Além de tais investidas, a pulverização de agrotóxicos contra a comunidade também seria uma das estratégias de “extermínio” adotadas pelos produtores rurais.
O uso do solo na região mudou a partir de 2019. Até 2018, predominava a pastagem para criação de gado, sem necessidade de aplicação de veneno; depois, as fazendas migraram para soja e milho, culturas que se revezam em Mato Grosso do Sul.
Desde então, os Guarani-Kaiowá afirmam que parte das substâncias é propositalmente borrifada sobre eles por aeronaves agrícolas. Os efeitos são quase imediatos e começam com dores de cabeça e no estômago, que evoluem para vômito e diarreia, além da coceira que castiga a pele e os olhos.
A última ocupação começou em 21 de setembro deste ano e o Cimi acusa o Estado de usar forças policiais como “segurança particular” da Fazenda Ipuitã. A PM (Polícia Militar) está no local por determinação da Justiça Federal, a pedido de Luzia Mei de Oliveira, dona da propriedade rural.

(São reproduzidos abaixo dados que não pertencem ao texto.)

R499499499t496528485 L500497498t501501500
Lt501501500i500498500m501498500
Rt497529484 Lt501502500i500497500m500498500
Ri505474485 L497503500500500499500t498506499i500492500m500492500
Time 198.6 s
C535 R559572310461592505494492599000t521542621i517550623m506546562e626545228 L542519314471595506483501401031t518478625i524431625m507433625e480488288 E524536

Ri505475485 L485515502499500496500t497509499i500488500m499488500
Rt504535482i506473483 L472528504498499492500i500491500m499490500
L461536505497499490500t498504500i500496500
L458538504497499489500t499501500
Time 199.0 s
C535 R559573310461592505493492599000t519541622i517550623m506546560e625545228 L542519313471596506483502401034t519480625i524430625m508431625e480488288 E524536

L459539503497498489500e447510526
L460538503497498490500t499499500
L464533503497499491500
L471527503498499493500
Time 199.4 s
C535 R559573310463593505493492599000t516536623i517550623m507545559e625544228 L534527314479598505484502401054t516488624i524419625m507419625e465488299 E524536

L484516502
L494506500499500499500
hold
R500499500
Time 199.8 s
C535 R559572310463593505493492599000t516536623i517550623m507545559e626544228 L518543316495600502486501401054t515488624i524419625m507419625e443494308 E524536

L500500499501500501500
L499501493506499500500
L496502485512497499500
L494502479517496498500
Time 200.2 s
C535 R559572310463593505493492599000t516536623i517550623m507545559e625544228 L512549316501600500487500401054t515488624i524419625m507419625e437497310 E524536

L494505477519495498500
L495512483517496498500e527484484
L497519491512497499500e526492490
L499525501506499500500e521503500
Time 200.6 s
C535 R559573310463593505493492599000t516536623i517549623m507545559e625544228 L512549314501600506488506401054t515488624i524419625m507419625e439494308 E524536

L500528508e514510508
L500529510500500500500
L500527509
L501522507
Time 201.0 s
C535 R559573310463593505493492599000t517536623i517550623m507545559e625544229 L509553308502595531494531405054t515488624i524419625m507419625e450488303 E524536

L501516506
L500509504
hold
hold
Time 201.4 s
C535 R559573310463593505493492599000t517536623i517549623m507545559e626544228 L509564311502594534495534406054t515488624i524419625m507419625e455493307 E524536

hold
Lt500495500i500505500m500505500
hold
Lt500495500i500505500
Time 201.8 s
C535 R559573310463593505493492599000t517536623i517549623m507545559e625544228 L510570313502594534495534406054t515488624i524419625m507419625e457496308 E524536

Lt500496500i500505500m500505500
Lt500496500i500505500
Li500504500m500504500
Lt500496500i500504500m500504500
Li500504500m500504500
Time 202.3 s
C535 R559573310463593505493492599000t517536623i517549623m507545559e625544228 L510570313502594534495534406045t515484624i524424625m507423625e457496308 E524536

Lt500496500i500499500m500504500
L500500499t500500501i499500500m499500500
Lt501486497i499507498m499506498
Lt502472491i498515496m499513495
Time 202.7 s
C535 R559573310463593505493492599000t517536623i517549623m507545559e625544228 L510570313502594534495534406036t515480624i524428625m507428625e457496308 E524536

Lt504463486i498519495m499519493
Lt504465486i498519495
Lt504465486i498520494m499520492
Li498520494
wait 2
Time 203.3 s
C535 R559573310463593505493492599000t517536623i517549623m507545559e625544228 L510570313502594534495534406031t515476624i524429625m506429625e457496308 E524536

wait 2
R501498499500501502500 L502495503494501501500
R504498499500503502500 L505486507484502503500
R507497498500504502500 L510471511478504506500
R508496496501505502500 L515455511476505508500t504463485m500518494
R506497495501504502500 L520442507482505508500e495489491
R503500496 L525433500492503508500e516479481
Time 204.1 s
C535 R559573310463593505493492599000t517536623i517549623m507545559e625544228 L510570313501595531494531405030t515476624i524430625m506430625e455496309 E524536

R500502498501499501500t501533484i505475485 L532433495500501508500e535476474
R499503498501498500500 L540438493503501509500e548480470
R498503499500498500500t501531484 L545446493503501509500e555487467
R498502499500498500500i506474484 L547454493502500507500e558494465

A liminar, contudo, é considerada arbitrária pela entidade que representa os indígenas. O temor é que haja violência policial contra a comunidade. O despacho judicial, segundo o Cimi, “guarda semelhanças com o caso da TI Nhanderu Marangatu, em Antônio João (MS), quando a Justiça também determinou a presença da PM – convertida a uma espécie de segurança privada – na antiga Fazenda Barra. Durante a retomada do território, um atirador da polícia assassinou Neri com um tiro na cabeça”.
Já a PM informou à reportagem que está agindo por ordem judicial, “da melhor forma possível, primando pela segurança de todos os envolvidos”.